By Karen Harper
I teach 0–4 courses per year, I sometimes obtain contracts for scientific editing or research consulting, and I lead and administer a research grant. These are activities for which I am paid, although not very much (teaching) or only partly (half of my salary for my research grant is an in-kind contribution). I also receive small honoraria for supervising students (only at one of two universities) and for being on the executive of my union.
In addition, I supervise a post-doctoral research fellow, serve as an editor for a journal, apply for research grants, help students apply for scholarships, administer another research grant, write papers as a lead author or co-author (often with a student as the lead author), review manuscripts, collaborate (including international collaboration), attend and present at conferences, write reference letters, and reply to numerous emails, etc. These activities are related to research and are not compensated. Overall, I work about 100 per cent compared to regular tenured faculty, but only get paid a fraction of their wages.
Contract academic staff or part-time instructors paid to teach on a per-course basis need to be hired to replace regular faculty when they go on sabbaticals, or maternity or sick leave. However, now we are often hired to replace regular faculty when they retire. This has much to do with economics: it’s simply cheaper for the university to hire us to teach courses than to hire tenure-track faculty.
This situation not only impacts us, but also regular faculty, students and the university. Many of us suffer elevated rates of stress and anxiety due to job insecurity, poor compensation and lack of benefits. We also face challenges in maintaining research activities, which can severely affect our future career possibilities. Because we are only paid for teaching, regular faculty must cover more administrative duties and student supervision (unless we do so, on an unpaid basis, which is unfair). Regular faculty also have fewer other active researchers within their university available for collaboration. In addition to inconsistent instruction due to frequent changes in instructors, course material and textbooks, students are also impacted because there are fewer possibilities of interacting with instructors beyond the classroom when their (part-time) instructors are not paid to actively participate in the academic life of their units.
Although there are many challenges facing universities, there are possible solutions. Increased government funding would help universities provide a fair salary to contract academic staff. Compensating part-time instructors with a salary similar to other types of contract work such as consulting would allow more time for research activities. A fair salary would be above and beyond the equivalent for regular faculty because it would need to compensate time spent applying for positions and for being unable to find work. A typical salary should be about 2–4 times the current stipend levels. Universities should also compensate part-time instructors for all research and administrative activities, especially supervision of students and research activities for grants they administer. Part-time instructors should be active participants in university governance, and be duly compensated. Universities could also provide longer-term contracts that include research in addition to teaching; shared faculty positions could be explored as a possibility.

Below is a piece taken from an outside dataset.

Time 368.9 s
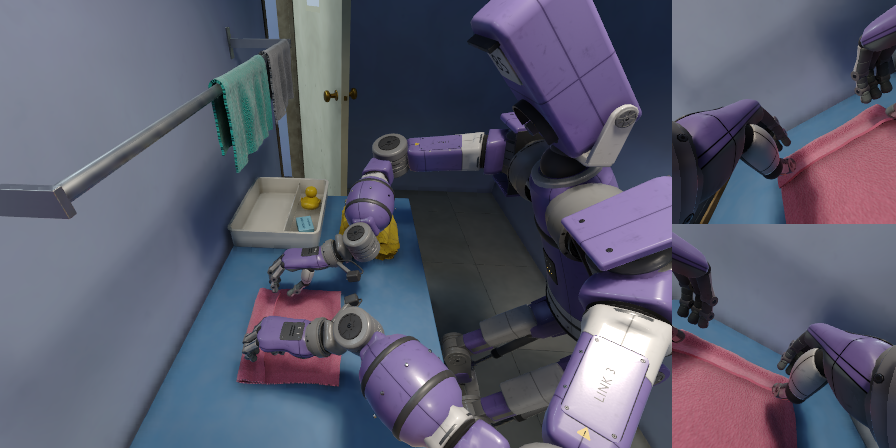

We also need to find other ways outside of universities to support research activities. One solution is to allow tri-council grants
to include income supplement for the principal investigator or co-investigators when the investigator is not paid for research (i.e., part-time instructors could be paid but not regular faculty for whom research is part of their job description). Part-time faculty can apply for and hold these grants when they hold adjunct appointments. Universities should ensure this is possible for qualified part-time instructors.
We need to get rid of the growing split between teaching and research. The need for connection or overlap between the two is highlighted in Canada’s Fundamental Science Review: “It is this interweaving of science and inquiry with teaching and education that is among the key national advantages of a vibrant research ecosystem.” In addition to strengthening the connection between teaching and research, some of the other benefits of part-time instructors engaging in research or other scholarly activities include providing opportunities for students, equity and diversity in research, and providing more Canadian opportunities for international collaboration.
The bottom line should be the quality of education for students, which is optimized if all instructors have fair working conditions and opportunities to actively engage in scholarly activities.
Karen Harper is the communications officer for CUPE 3912, an adjunct professor and an instructor of various courses at Saint Mary’s, Dalhousie and Mount Saint Vincent universities in Halifax, Nova Scotia, and a member of CAUT’s contract academic staff committee.
The views expressed are those of the author and not necessarily CAUT.